Today's journey took us north from Pigeon Forge. We ended about half an hour west of Appomattox - Lee's surrender is on tomorrow's itinerary - but I'd hardly call today "uneventful."
Our first stop wasn't meant to be a stop. I-40 was an absolute mess.
Yep, turning a freeway into a helipad will snarl things up. Our side had lanes blocked off to create a wide enough safety buffer. I'm glad we were heading east though -- the westbound lanes were stopped for miles.
Our first "real" stop was the Andrew Johnson NHP in Greeneville, TN. The highlight for me was the 15 minute video about Andrew Johnson's life and politics, along with lessons from two different Park Rangers -- I learned more in that time about this fiercely ardent Constitutionalist than I had ever learned prior. I think Luke and I will be digging more deeply into him as part of Luke's political science class.
This was a great timeline. It showed Johnson's life along with current events in America, placing both in context.
One of the things we learned was Johnson was a tailor by trade. When his father died, his mother apprenticed him to a tailor. He learned the trade and received a minimum of education. One exhibit had a dress-up corner with children's clothing in the style Johnson would have made. Damien - Mr. Dress-Up in our house -- was thrilled.
Jude got a turn, too.
Inside the building was his tailor's shop. It has stood in that spot for over 180 years -- to preserve it, the Parks Service built a modern building around it.
You'd need some serious muscles to lift and maneuver that press iron.
Another room showed his political career, including explaining his impeachment. Proof that "one vote" counts -- it was one vote that saved his presidency. There's a ballot box for you to decide how you'd have voted.
Our final stop was the National Cemetery where he and his family was buried. In addition to the Johnson family, buried there are soldiers from five wars.
Our next scheduled stop was the birthplace of Davy Crockett. We learned a bit about the end of his life back at the Alamo, so now it was time to rewind and head back to where he started out. He certainly had the adventurer's spirit. As the pioneer frontier moved across Tennessee, so did he; each year he moved further west coincides with the advancement of the line, with him just ahead of it.

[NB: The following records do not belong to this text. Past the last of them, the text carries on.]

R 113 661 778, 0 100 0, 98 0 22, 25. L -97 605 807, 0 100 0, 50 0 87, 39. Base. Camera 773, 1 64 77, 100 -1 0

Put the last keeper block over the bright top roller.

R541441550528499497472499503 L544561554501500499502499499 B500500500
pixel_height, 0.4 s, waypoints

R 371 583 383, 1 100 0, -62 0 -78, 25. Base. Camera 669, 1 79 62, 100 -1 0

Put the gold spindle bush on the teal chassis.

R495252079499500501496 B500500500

Crockett was renowned for his hunting prowess. Celia thought maybe the reason the "bear went over the mountain" was because he saw Davy Crockett coming. One season, Crockett bagged 105 bears!
Apparently, he was also a fiddle player. Celia was impressed with this too.

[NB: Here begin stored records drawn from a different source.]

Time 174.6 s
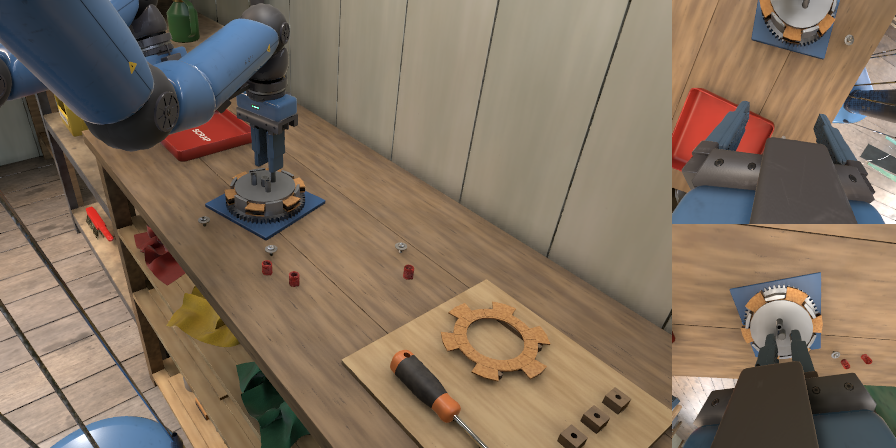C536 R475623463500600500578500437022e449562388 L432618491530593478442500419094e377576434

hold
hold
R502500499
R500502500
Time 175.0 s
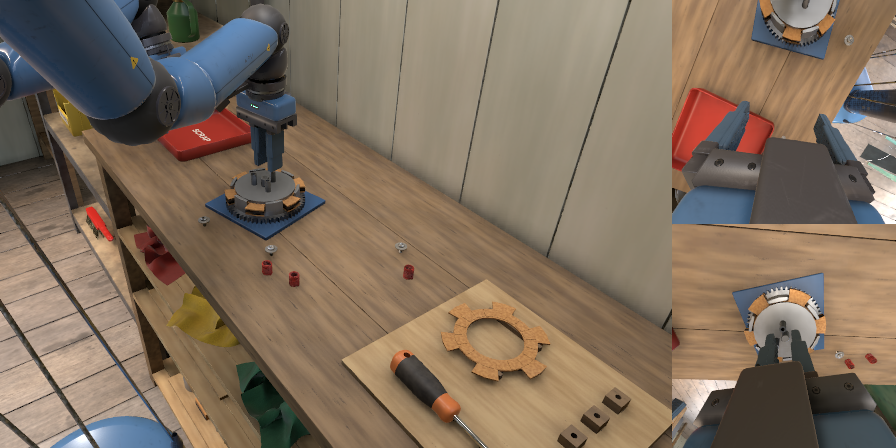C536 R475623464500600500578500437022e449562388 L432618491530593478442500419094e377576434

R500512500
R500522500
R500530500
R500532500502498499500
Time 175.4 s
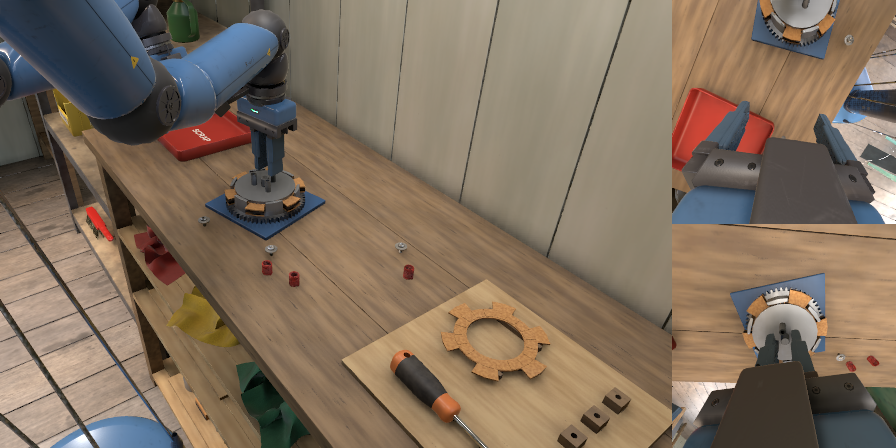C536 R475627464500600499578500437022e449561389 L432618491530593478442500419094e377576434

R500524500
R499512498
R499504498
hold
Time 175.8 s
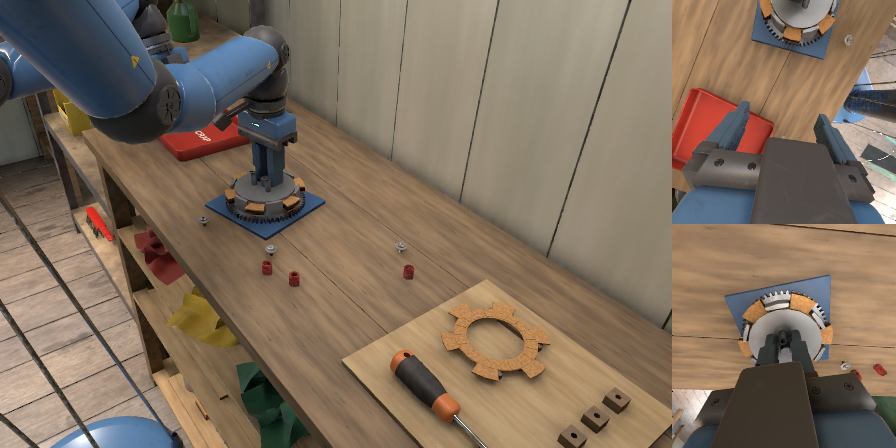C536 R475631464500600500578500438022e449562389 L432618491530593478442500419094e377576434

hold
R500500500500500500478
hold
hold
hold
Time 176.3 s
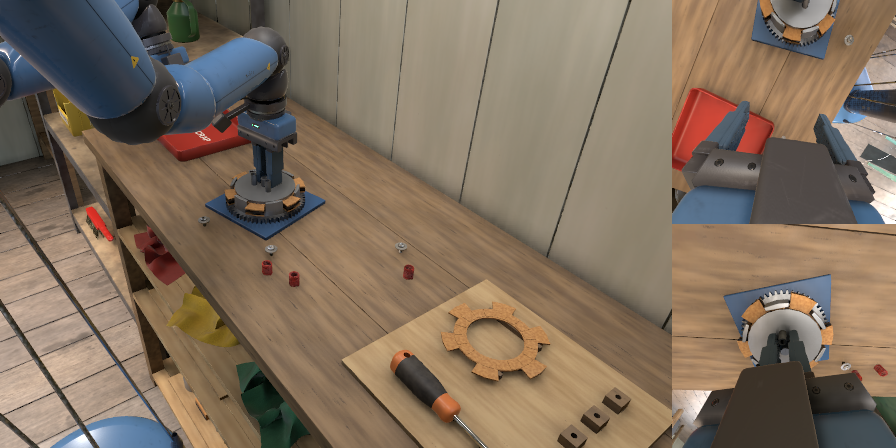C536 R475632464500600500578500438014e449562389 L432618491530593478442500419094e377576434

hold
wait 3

Outside there is a memorial (reproduction) cabin and stone.
Back on the road, we drove through rolling hills and farmland. It was beautiful!
Ok, and a bit quirky.
We finally made it to Virginia, and stopped for gas. I exited the highway, and we found this.

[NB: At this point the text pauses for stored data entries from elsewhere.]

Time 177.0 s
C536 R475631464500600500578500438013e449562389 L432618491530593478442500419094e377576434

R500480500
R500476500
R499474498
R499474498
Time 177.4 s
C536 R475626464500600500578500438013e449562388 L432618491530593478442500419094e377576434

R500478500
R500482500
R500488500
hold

A tank of gas and a return to Virginia, and we were back on our way north. Our last unscheduled stop was because of the weather.
When it starts "raining ice cubes," and you see sparks when things get hit by lightning, it's time to pull off. We pulled off for a few minutes, and then realized that if we could make it another mile or two we'd be out of the storm. We left the parking pull-off, and then pushed forward.
After listening to so much rain beat down, we all needed the
restroom, so we stopped at the next rest stop. A look down the highway,
and we could see the storm catching up, so we hurried and tried to beat
it. We outran it temporarily.
As we got to our hotel, the thunder and lightning were catching up. Luke and I just grabbed what we needed for the night and we made a run for it. We gratefully flopped down on our beds as the storm wound up.